Efficacy and safety of temperature‐controlled intraductal radiofrequency ablation in advanced malignant hilar biliary obstruction: A pilot multicenter randomized comparative trial
Huapyong Kang, Sung Yong Han, Jae Hee Cho, Eui Joo Kim, Dong Uk Kim, Jae Kook Yang, Soyoung Jeon, Goeun Park, Tae Hoon Lee
Abstract
PURPOSE: We aimed to evaluate the efficacy and safety of temperature-controlled intraductal radiofrequency ablation (ID-RFA) for advanced malignant hilar biliary obstruction (MHBO). METHODS: Patients were randomly assigned to RFA group (ID-RFA and bilateral plastic stent [PS]) or non-RFA group (bilateral PS) at a 1:1 ratio. Exchange to self-expanding metal stent (SEMS) was performed after 3 months or when premature PS occlusion occurred. Total event-free stent patency, overall survival (OS), and adverse events (AEs) were analyzed. RESULTS: A total of 30 patients from three hospitals were enrolled.
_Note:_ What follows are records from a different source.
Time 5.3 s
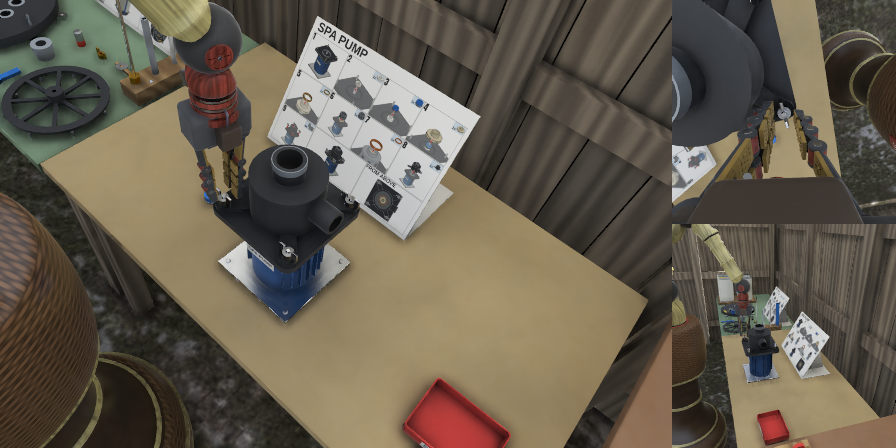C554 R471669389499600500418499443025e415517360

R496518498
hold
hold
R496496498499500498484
Stent patency and OS did not differ between the two groups (178 days vs 122 days, P = .154; 230 days vs 144 days, P = .643; respectively). In patients with each stricture length ≥11 mm on both sides, stent patency was longer in the RFA group than in the non-RFA group (175 days vs 121 days, P = .028). More patients received elective exchange to SEMS without PS occlusion in the RFA group than in the non-RFA group (69.2% vs 23.1%, P = .018). AE rates did not differ between the two groups. CONCLUSIONS: Temperature-controlled ID-RFA for advanced MHBO was safe and feasible. It could prevent premature PS occlusion within 3 months.